In a video posted on social networks last month, Kirk praised the simplicity of what he described as the American lifestyle. “I want to get married, buy a house, have children, allow them to ride a bicycle until the sun is put on, send them to a good school, have a low crime neighborhood, not that my child is taught to lesbian, gay and transgender garbage in their school. Although also, not having to listen to the call to prayer to prayer to prayer.
Recently in X, Kirk wrote: “Islam is the sword that the left is using to cut the throat of America.”
The point, however, is that Kirk had ideas. Bad ideas. And yes, even dangerous ideas.
But ideas cannot be stopped with bullets or anything else. Ideologies cannot be exterminated (that applies to both Islam and Christian nationalism).
And violence comes from all directions: the right, the left and the non -ideological or mental environment.
One of the terrible ironies of Kirk's murder was his firm support for weapons rights.

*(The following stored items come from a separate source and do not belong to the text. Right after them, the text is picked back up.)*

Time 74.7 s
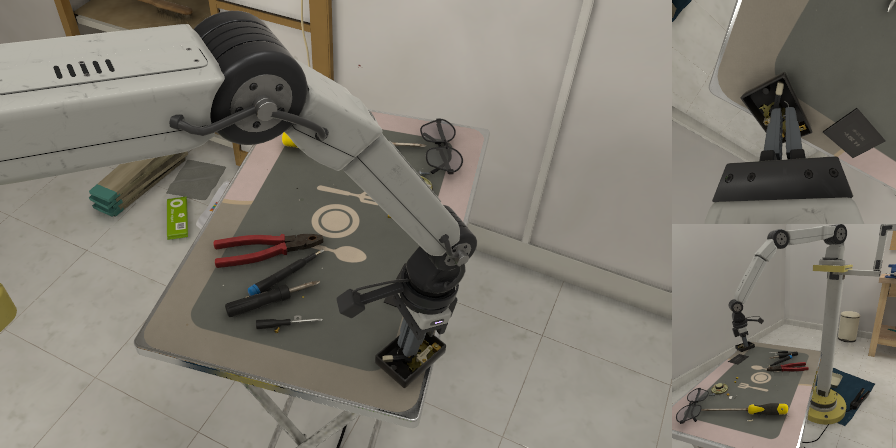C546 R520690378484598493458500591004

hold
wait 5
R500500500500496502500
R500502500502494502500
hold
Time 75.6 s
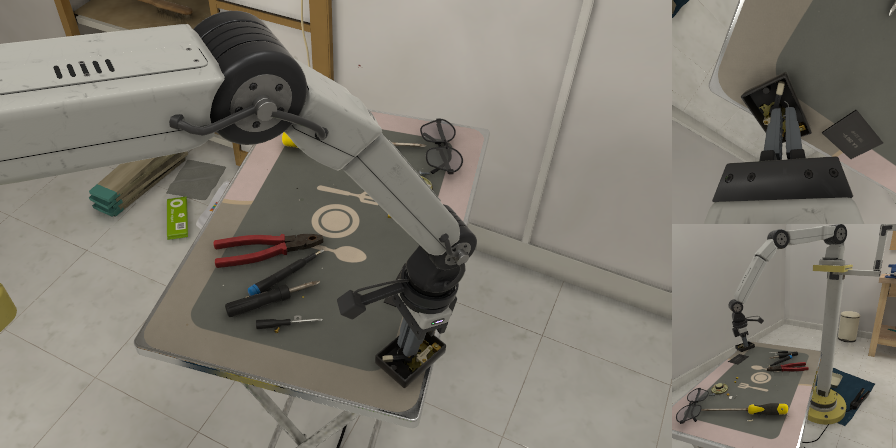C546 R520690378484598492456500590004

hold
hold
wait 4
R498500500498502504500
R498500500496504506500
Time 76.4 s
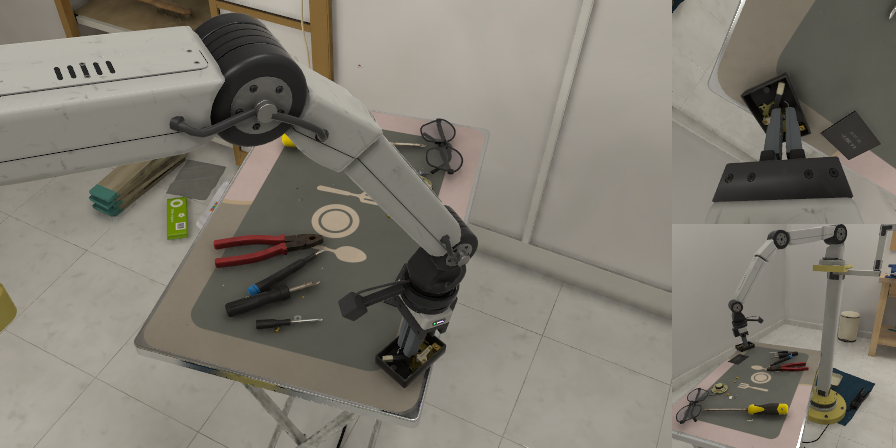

In a 2023 resurgent interview that has been widely publicized, and ruthlessly mocked for its many enemies, Kirk said: “It is worth having a cost of, unfortunately, some deaths for weapons every year so we can have the second amendment to protect our other rights given. That is a prudent agreement.”
What to say, especially of a father at any time when school shootings have become everyday tragedies.
If our leaders were rational beings, the death of Charlie Kirk would be the last tail.
They would realize that the problem with American armed violence is not rhetorical, they are actually weapons, and do something about it.